Pagi di hari Kamis, Wika duduk di pinggir lapangan sambil berkonsentrasi belajar, saat matanya juga ingin sekali melihat aksi Gerald memainkan si bundar oranye. Gerald menepati janji padanya untuk mengantar jemput, meski mata kuliah yang dimiliki lelaki itu telah selesai.
Wika masih harus berjuang lagi selama dua hari ke depan. Ini adalah dosa yang harus dia tanggung karena di tahun kemarin terlalu santai, bahkan tak peduli dengan kuliah.
Angin di pukul 09.30 menganyunkan rambutnya yang digerai hari ini. Suara pantulan bola memang membebani pikiran, hingga mata teralih lagi ke arah lapangan lagi dan lagi. Rasanya, ujian nanti Wika akan kesulitan, mengingat raganya terbagi antara buku dan permainan basket Gerald bersama beberapa teman.
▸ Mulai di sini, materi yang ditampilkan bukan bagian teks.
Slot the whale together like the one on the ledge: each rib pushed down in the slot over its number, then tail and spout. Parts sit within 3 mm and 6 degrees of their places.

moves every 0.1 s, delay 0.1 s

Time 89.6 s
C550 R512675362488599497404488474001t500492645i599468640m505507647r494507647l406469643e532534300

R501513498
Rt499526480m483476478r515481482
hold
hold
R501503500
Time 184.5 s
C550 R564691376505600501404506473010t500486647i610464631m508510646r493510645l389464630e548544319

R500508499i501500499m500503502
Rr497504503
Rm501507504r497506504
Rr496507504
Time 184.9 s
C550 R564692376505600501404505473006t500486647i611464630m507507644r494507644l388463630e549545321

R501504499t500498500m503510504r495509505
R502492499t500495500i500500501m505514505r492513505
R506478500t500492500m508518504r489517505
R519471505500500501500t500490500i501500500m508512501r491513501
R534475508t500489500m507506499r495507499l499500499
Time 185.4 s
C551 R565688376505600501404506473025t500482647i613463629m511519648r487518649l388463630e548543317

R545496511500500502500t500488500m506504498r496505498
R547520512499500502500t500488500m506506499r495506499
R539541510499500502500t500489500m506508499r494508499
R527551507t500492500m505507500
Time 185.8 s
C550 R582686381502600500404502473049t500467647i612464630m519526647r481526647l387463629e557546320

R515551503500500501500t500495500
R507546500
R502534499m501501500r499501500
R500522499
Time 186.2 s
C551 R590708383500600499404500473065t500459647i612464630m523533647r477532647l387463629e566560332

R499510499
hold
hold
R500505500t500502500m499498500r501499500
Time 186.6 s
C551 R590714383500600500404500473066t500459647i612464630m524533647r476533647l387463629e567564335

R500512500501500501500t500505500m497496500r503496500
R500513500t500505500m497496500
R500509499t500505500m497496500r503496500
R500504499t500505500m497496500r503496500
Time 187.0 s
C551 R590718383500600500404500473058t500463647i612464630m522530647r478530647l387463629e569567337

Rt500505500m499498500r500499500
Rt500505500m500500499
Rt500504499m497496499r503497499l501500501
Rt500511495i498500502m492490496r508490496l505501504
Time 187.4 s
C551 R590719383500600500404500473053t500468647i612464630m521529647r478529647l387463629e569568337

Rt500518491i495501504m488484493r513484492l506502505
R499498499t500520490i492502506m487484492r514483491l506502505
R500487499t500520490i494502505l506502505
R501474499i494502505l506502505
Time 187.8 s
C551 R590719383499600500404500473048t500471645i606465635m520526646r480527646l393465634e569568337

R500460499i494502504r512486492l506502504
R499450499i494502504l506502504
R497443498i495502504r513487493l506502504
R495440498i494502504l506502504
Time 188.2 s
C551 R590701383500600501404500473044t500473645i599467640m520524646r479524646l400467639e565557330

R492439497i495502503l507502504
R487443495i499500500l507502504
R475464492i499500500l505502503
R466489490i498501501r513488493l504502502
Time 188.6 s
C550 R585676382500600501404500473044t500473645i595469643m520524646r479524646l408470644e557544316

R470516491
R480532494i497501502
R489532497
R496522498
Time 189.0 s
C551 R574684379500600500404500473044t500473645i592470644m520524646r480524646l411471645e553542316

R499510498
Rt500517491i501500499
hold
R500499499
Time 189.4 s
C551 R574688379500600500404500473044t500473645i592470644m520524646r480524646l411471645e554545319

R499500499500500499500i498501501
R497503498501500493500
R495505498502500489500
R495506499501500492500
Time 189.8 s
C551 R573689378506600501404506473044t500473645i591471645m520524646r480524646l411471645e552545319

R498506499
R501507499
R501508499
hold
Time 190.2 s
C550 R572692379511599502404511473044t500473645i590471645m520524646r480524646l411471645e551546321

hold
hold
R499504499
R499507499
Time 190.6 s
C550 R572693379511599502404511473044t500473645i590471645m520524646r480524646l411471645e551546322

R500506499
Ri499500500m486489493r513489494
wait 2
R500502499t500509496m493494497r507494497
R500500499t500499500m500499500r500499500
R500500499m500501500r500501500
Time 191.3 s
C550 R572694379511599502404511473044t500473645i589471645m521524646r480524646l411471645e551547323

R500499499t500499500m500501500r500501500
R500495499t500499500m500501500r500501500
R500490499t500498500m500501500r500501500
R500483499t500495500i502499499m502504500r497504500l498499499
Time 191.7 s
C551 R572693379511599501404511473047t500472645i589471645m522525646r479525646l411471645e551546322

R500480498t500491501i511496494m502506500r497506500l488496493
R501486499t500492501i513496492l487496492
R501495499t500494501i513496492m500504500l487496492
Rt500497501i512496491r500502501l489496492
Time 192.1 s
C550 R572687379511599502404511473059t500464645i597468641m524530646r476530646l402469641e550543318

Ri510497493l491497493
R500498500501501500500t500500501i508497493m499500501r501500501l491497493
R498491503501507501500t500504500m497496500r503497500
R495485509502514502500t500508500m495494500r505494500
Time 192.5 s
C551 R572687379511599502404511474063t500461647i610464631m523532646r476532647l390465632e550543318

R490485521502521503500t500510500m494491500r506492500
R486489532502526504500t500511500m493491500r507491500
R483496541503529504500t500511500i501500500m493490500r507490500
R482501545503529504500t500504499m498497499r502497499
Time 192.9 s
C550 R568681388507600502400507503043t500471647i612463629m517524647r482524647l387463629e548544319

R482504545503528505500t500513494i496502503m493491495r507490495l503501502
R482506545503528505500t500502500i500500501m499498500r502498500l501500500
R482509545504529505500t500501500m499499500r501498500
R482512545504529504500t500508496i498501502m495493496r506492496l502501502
Derap langkah mendekat. Tatapan menyorot padanya seperti sedang mengintimidasi. Wika tetap membaca buku karena merasa orang itu sangat tak penting.
"Ngapain lo?"
Dia berdecak di dalam hati. Hanya ada dua orang yang memusuhinya di kampus ini, suara perempuan itu sudah bisa ditebak siapa pelakunya. Vini.
"Budek lo?"
Sial! Sekarang, konsentrasi Wika terbagi tiga bagian. Dia melirik jam memastikan bahwa sudah saatnya untuk menuju fakultas. Benar juga, lebih baik pergi daripada harus meladeni Vini.
Mendengkus, kemudian mengambil tas, dan merapikan barang bawaan, dilakukannya agar perempuan itu puas tanpa harus mengajak perang lagi. Vini berdecak karena sejak tadi tak dipedulikan olehnya. Rasakan.
Wika berdiri, melewati Vini yang tatapannya sama sekali tak digubris oleh Wika. Cari aman saja, daripada harus telat ujian hanya karena bertengkar dengan perempuan itu.
"Wika," panggilan Gerald membuatnya menoleh. Lelaki itu mendekat meninggalkan lapangan, "lo keganggu?"
Pertanyaan itu mewakili Gerald yang sejak tadi pasti menjadikan Wika dan Vini sebagai fokus. Kepala Wika gelengkan sebagai jawaban.
"Terus?"
"Entar lagi gue masuk." Gerald hanya mengangguk kecil dengan jawaban itu.
"Mata kuliah lo sebenarnya ada berapa, sih?"
Wika menggigit bibir bawah, karena pertanyaan itu. Ingin bungkam, tetapi rasanya tak sopan. Gerald pun harus tahu, mengingat dialah yang direpotkan untuk mengantar jemputnya ke kampus.
"Sepuluh." Wika menjawab sedikit berbisik.
"Astaga," lirih Gerald, bukan seperti terkejut melainkan mengejek.
Tangan Wika spontan tergerak mencubit perut lawan bicaranya. Meskipun Gerald berkeringat, dia tak peduli karena sudah telanjur sakit hati dengan ledekan tadi.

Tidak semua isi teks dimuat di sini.